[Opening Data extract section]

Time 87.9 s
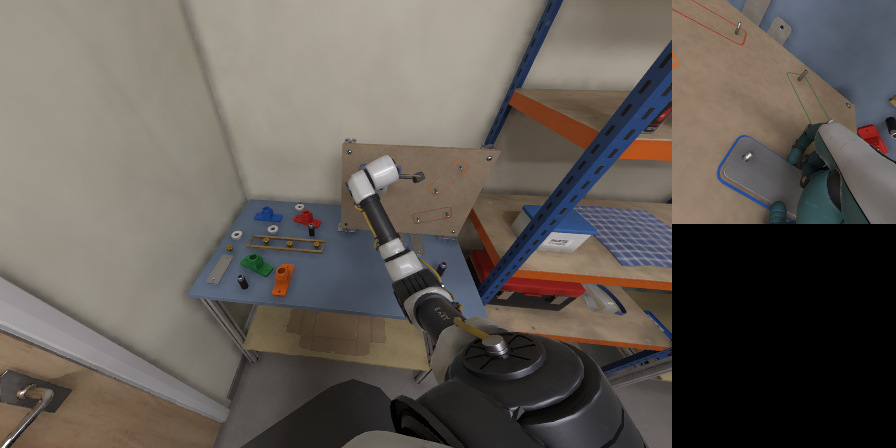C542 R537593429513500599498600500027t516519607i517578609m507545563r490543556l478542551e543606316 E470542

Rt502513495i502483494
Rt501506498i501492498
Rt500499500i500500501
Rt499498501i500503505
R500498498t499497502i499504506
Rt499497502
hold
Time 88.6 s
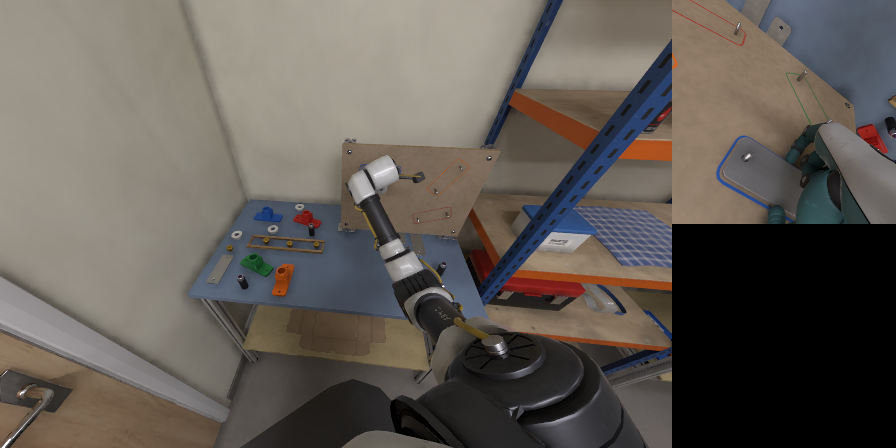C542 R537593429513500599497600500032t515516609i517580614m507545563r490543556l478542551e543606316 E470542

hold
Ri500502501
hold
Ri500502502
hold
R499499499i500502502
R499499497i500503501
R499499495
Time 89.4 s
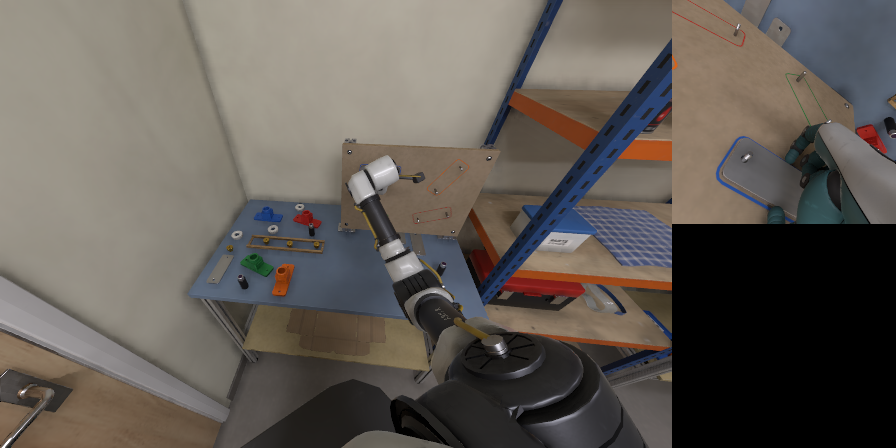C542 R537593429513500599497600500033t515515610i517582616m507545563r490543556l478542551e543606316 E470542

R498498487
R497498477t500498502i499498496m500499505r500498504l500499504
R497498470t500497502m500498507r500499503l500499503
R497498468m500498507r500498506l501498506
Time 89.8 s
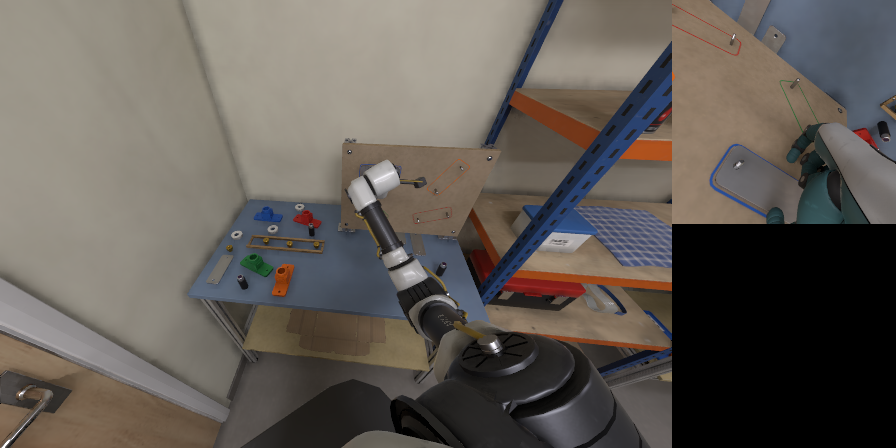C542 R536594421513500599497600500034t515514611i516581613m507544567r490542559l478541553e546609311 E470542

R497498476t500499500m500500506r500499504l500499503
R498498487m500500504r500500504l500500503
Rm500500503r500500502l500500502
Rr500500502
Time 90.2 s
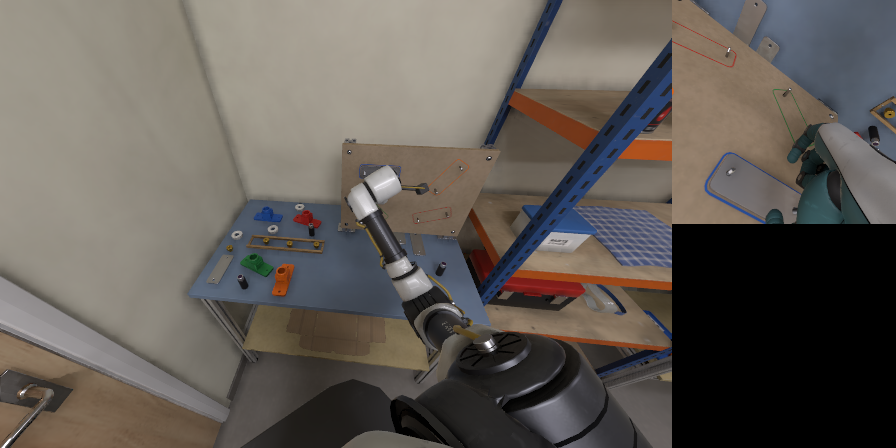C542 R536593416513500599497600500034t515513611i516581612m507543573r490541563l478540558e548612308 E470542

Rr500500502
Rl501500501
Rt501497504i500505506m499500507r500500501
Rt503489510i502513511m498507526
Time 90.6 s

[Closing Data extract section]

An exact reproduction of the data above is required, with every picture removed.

Time 87.9 s
C542 R537593429513500599498600500027t516519607i517578609m507545563r490543556l478542551e543606316 E470542

Rt502513495i502483494
Rt501506498i501492498
Rt500499500i500500501
Rt499498501i500503505
R500498498t499497502i499504506
Rt499497502
hold
Time 88.6 s
C542 R537593429513500599497600500032t515516609i517580614m507545563r490543556l478542551e543606316 E470542

hold
Ri500502501
hold
Ri500502502
hold
R499499499i500502502
R499499497i500503501
R499499495
Time 89.4 s
C542 R537593429513500599497600500033t515515610i517582616m507545563r490543556l478542551e543606316 E470542

R498498487
R497498477t500498502i499498496m500499505r500498504l500499504
R497498470t500497502m500498507r500499503l500499503
R497498468m500498507r500498506l501498506
Time 89.8 s
C542 R536594421513500599497600500034t515514611i516581613m507544567r490542559l478541553e546609311 E470542

R497498476t500499500m500500506r500499504l500499503
R498498487m500500504r500500504l500500503
Rm500500503r500500502l500500502
Rr500500502
Time 90.2 s
C542 R536593416513500599497600500034t515513611i516581612m507543573r490541563l478540558e548612308 E470542

Rr500500502
Rl501500501
Rt501497504i500505506m499500507r500500501
Rt503489510i502513511m498507526
Time 90.6 s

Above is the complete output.